Johan Commelin (Apr 27 2021 at 12:42):
Cool, so we could even run trepplein
and nanoda
sequentially, and we wouldn't even notice :rofl:
Eric Rodriguez (Apr 27 2021 at 13:24):
yep seems so; I can run em on WSL if people want any more timings, but I think the findings are pretty definitive :b
Yaël Dillies (May 16 2021 at 11:16):
I notice the queue is heavily cluttered at the moment. Stuff that was sent 2 hours ago is still not being processed. Those two actions have been running each for 5 hours: https://github.com/leanprover-community/mathlib/actions/runs/846421065 https://github.com/leanprover-community/mathlib/actions/runs/846475716
Anything to be worried about?
Julian Berman (May 16 2021 at 11:39):
GH Actions is partially down this morning so may be related: https://www.githubstatus.com/
Floris van Doorn (May 16 2021 at 18:41):
I just restarted some jobs that were still in the queue. The queue is now empty again.

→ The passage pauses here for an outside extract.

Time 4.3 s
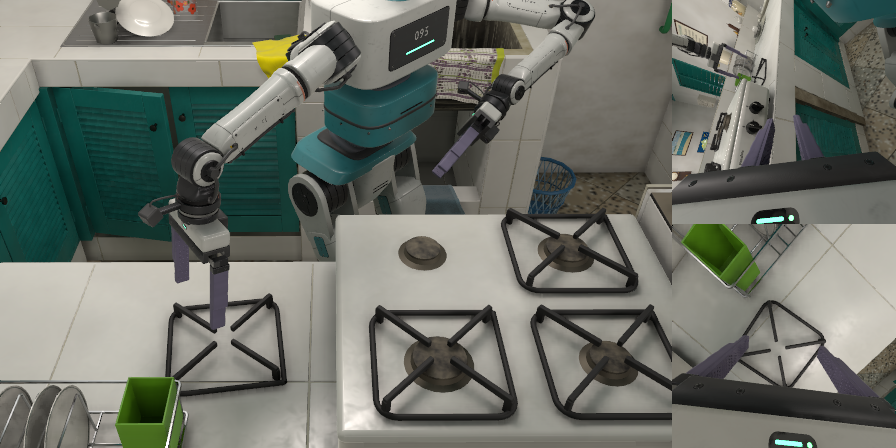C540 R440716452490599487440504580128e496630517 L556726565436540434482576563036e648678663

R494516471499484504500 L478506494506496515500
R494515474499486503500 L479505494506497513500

Eric Rodriguez (May 16 2021 at 18:43):
there's a few that failed with an error about continuous issues (e.g. #7623, #7363); an empty commit will fix them up - just wondering if there's a better way to do this?
Gabriel Ebner (May 16 2021 at 18:48):
You can go to the actions page and click "re-run jobs".